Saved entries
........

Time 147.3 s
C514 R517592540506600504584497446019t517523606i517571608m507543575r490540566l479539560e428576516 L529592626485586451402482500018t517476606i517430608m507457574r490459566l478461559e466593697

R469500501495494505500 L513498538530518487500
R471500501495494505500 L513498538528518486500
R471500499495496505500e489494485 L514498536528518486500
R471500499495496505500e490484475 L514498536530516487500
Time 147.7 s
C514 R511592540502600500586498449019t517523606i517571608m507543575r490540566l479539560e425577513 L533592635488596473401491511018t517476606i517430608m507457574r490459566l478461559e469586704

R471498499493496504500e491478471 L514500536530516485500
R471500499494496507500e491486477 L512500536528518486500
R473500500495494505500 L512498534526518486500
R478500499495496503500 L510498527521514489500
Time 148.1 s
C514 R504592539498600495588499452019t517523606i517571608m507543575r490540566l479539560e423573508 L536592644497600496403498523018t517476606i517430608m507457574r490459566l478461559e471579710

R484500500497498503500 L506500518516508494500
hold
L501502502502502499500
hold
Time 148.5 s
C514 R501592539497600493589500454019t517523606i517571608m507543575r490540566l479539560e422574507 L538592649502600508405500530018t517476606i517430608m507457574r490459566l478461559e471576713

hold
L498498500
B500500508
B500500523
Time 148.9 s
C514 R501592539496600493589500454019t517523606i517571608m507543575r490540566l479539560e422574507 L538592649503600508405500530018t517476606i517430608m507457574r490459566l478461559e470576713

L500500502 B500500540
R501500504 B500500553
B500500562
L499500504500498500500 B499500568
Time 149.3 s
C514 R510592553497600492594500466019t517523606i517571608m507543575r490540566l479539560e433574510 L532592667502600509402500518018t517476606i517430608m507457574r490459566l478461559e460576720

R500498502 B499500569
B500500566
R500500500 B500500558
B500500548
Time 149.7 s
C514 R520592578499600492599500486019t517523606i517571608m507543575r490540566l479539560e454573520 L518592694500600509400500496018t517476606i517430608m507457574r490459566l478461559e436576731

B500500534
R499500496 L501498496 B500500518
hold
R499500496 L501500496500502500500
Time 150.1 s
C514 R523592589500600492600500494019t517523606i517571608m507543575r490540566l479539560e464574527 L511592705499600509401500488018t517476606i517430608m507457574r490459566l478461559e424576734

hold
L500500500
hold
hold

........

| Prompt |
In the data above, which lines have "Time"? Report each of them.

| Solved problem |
Time 147.3 s
Time 147.7 s
Time 148.1 s
Time 148.5 s
Time 148.9 s
Time 149.3 s
Time 149.7 s
Time 150.1 s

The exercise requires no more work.